When spouses don’t pay attention to one another, or communicate productively, they risk losing touch with one another.

Be attentive.

Imagine this scenario: the girl changes over the course of the marriage; new “customer priorities” emerge. Did the boy recognize those changes as they took place, or two years after the fact? Was he being as attentive as he should have been?

As a good spouse or a good business owner, you need to be attentive not only to the other party specifically, but also to everything that is happening around that person (in other words, the environment or operating conditions).

Example: Your business maintains a high profit margin by keeping your prices high in a poor economy. You aren’t paying enough attention to the conditions in which your customer is operating. Will you retain that customer?

Communicate clearly.

Business relationships, as well as personal relationships, can be very complex. If I talk to a mid-level manager in a company about a strategic change of direction, I'm not just talking to that person. Through that person, I'm certainly talking to superiors and subordinates.

Through that person, perhaps I am talking to a spouse or a valued friend.

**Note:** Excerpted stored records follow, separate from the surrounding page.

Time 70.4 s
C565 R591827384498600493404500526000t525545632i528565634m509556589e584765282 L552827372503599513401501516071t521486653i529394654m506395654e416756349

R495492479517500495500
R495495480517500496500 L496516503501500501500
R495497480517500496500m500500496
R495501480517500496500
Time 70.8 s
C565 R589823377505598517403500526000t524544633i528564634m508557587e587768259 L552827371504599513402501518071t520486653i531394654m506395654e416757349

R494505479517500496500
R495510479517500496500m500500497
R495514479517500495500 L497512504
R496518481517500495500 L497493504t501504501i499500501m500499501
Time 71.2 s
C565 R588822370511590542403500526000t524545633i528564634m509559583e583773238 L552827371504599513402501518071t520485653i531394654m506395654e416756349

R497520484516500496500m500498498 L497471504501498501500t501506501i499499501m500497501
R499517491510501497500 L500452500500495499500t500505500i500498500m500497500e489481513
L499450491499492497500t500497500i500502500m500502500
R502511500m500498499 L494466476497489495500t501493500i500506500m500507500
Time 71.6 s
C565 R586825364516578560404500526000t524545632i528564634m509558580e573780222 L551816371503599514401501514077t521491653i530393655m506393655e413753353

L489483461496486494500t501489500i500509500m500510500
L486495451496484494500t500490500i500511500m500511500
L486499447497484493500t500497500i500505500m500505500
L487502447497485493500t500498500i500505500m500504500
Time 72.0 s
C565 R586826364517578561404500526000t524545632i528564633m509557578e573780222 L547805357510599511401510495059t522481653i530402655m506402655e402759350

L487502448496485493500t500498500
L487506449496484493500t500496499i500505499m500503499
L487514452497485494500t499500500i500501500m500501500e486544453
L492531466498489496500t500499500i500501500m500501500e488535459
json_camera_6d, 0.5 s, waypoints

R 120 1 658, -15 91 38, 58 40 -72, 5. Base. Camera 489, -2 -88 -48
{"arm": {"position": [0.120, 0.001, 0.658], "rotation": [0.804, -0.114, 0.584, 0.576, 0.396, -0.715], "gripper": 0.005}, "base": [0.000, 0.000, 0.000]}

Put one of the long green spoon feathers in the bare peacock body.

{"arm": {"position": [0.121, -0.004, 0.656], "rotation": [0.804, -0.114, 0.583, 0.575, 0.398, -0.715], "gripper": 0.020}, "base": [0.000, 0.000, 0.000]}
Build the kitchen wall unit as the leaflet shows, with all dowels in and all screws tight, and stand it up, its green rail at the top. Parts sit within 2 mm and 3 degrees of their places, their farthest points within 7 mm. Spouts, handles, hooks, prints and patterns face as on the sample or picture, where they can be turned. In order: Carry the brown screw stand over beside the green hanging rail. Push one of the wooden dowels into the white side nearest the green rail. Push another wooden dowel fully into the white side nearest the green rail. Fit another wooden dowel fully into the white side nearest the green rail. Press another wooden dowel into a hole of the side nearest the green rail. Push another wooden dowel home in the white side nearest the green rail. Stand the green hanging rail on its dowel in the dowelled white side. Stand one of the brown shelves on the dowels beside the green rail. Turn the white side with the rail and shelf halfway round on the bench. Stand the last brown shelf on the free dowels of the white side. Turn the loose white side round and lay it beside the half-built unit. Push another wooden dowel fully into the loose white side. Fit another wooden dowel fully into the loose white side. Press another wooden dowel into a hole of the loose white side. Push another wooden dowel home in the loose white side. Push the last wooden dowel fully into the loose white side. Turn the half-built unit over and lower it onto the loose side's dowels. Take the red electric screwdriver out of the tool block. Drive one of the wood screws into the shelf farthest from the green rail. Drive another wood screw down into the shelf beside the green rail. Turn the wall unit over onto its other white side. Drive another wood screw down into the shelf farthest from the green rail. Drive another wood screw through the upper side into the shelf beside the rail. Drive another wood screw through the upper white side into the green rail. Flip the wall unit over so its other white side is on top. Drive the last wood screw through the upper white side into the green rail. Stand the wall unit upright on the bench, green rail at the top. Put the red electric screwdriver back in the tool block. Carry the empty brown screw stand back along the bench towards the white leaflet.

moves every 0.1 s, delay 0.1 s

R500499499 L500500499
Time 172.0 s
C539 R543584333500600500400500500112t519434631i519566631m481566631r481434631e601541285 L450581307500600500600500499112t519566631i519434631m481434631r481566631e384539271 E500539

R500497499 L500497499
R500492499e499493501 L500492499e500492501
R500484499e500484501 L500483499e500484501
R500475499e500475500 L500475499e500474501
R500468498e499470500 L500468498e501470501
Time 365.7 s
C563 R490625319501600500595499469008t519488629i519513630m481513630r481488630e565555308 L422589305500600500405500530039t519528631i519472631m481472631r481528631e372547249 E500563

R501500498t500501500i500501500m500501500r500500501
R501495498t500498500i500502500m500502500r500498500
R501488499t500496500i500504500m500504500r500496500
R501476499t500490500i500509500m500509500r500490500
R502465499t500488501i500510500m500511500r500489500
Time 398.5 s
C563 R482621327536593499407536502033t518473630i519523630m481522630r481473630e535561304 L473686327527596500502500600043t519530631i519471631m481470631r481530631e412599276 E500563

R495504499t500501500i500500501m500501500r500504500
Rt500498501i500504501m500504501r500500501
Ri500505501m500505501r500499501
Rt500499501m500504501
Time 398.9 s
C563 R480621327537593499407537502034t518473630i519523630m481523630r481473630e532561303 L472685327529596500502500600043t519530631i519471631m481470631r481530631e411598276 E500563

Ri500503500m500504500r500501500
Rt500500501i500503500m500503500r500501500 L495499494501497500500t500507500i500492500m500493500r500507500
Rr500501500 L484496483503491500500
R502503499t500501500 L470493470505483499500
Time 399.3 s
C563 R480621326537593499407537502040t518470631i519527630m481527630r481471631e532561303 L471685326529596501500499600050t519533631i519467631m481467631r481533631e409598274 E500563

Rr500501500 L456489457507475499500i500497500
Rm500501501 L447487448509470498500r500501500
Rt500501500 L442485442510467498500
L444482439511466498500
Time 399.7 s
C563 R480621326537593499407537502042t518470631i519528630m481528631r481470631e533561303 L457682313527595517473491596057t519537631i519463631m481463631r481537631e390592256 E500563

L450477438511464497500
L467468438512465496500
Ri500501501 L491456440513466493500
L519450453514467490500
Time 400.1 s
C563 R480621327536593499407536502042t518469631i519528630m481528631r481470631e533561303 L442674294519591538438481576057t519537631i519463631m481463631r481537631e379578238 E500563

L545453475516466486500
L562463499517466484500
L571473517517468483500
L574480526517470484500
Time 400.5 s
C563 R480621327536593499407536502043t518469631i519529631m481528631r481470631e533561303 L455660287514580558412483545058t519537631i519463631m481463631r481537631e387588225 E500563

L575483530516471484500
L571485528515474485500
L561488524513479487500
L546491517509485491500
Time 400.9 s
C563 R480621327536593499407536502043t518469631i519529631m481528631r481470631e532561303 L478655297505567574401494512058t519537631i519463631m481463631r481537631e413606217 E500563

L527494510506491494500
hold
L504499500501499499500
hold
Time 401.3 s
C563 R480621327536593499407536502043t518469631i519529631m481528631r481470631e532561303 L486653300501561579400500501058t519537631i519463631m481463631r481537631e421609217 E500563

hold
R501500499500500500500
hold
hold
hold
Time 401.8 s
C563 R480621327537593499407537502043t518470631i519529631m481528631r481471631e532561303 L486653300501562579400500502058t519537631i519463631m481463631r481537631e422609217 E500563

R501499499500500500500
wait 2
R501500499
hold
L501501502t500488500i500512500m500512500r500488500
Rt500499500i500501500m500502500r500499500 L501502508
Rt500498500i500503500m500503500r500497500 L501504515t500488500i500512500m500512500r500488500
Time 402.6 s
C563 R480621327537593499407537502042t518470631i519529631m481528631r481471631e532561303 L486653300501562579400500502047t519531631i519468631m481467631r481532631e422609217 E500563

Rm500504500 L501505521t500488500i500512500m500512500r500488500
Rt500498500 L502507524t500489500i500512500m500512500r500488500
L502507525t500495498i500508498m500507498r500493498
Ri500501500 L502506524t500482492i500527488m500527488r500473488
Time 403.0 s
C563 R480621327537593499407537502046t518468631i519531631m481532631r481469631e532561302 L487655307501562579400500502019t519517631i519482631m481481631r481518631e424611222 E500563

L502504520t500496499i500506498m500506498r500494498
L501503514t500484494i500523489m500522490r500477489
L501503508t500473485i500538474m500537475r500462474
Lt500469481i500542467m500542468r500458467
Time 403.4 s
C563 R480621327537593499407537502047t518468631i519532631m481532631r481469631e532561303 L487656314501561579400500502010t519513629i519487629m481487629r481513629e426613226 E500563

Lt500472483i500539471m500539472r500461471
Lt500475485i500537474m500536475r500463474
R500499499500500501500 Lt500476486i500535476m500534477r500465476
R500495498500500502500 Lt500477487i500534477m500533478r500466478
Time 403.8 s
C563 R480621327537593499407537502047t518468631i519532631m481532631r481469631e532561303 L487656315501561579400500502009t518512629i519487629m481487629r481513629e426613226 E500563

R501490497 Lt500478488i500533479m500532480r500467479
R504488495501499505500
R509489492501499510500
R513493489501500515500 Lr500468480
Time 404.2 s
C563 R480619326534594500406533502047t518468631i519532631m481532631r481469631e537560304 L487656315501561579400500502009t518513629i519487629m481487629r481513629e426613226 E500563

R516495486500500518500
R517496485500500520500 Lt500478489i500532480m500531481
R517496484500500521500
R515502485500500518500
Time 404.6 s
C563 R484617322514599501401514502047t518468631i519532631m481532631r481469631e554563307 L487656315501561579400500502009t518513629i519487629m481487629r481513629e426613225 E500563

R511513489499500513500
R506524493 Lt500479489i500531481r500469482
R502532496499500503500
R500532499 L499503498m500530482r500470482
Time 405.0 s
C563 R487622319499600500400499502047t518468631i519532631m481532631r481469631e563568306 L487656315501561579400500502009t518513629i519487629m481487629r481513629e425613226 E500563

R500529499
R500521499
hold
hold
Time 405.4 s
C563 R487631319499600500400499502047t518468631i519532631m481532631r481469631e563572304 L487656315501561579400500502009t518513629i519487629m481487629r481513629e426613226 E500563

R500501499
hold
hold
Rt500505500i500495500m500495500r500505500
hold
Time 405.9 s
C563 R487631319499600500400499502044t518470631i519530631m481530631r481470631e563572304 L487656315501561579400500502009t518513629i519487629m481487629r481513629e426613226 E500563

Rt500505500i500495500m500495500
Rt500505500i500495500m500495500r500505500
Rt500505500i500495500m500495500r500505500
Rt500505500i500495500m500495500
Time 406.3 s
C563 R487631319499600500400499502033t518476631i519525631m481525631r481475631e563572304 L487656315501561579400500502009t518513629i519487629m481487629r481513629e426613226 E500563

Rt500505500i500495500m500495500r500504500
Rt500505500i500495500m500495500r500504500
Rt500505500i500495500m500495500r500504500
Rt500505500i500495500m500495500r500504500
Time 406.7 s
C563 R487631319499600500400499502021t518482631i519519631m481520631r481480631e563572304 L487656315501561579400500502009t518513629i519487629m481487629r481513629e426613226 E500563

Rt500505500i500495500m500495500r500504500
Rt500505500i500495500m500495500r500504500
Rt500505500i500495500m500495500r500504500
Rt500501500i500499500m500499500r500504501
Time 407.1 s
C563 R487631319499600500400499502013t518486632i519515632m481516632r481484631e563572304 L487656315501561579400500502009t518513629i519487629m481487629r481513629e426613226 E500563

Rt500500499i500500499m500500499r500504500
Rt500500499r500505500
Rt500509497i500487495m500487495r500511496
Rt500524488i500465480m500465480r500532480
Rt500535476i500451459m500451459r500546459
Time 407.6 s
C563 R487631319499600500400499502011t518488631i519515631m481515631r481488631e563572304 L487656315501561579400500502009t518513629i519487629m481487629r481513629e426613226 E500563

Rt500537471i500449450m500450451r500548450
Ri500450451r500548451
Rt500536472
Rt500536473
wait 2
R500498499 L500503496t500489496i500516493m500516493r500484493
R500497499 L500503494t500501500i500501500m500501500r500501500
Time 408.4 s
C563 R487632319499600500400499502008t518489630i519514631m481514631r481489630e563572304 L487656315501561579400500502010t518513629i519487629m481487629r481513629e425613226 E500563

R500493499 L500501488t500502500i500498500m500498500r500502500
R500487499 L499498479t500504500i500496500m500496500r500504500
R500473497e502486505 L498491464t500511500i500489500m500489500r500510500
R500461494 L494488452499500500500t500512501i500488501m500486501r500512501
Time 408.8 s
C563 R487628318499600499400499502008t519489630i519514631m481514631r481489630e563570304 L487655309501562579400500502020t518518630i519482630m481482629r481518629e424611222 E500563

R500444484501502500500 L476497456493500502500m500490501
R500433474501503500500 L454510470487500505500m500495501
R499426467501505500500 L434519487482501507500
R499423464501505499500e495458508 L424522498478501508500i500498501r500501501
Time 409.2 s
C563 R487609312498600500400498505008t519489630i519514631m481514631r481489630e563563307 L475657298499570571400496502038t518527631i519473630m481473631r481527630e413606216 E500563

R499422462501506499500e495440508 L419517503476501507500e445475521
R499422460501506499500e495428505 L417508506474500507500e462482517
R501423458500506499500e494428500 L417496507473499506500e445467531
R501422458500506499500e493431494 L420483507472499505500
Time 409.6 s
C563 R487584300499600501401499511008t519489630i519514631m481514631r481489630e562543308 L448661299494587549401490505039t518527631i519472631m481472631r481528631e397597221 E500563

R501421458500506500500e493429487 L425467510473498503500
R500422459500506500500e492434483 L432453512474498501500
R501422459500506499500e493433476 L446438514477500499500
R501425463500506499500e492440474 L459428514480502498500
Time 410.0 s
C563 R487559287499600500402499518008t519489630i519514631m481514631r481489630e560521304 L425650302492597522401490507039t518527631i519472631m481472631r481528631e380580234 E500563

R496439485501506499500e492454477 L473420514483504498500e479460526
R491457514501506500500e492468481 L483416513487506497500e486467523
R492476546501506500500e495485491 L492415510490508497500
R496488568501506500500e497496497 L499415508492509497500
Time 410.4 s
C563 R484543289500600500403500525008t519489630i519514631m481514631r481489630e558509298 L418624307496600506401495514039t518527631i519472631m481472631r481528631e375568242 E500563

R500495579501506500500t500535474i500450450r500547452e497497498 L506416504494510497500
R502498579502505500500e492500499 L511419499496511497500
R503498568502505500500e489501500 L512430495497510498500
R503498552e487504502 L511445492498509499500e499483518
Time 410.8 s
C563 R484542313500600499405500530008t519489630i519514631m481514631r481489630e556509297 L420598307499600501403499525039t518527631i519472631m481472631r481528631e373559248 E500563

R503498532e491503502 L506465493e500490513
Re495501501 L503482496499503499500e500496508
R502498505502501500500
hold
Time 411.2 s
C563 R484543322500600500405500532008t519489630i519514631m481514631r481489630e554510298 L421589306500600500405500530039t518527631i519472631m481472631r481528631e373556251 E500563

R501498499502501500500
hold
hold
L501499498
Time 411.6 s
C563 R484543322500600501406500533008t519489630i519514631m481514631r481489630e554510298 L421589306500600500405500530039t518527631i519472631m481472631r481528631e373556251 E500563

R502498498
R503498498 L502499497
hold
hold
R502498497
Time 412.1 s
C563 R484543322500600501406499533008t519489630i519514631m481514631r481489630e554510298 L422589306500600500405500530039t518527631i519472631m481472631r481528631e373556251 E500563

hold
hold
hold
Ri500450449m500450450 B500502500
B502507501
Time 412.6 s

Perhaps I am talking to other consultants with overlapping areas of expertise.

This underscores the importance of good business relationships and clear communication. All of the above individuals may have some impact on business decisions. My message has to be clear enough to be received in close to its original form so that the facts and arguments that I have presented are not misconstrued.

The strength of the relationship with the client, moreover, helps to ensure that my thoughts receive a warm reception not just at the point at which they are delivered, but beyond through the multiple possible relays.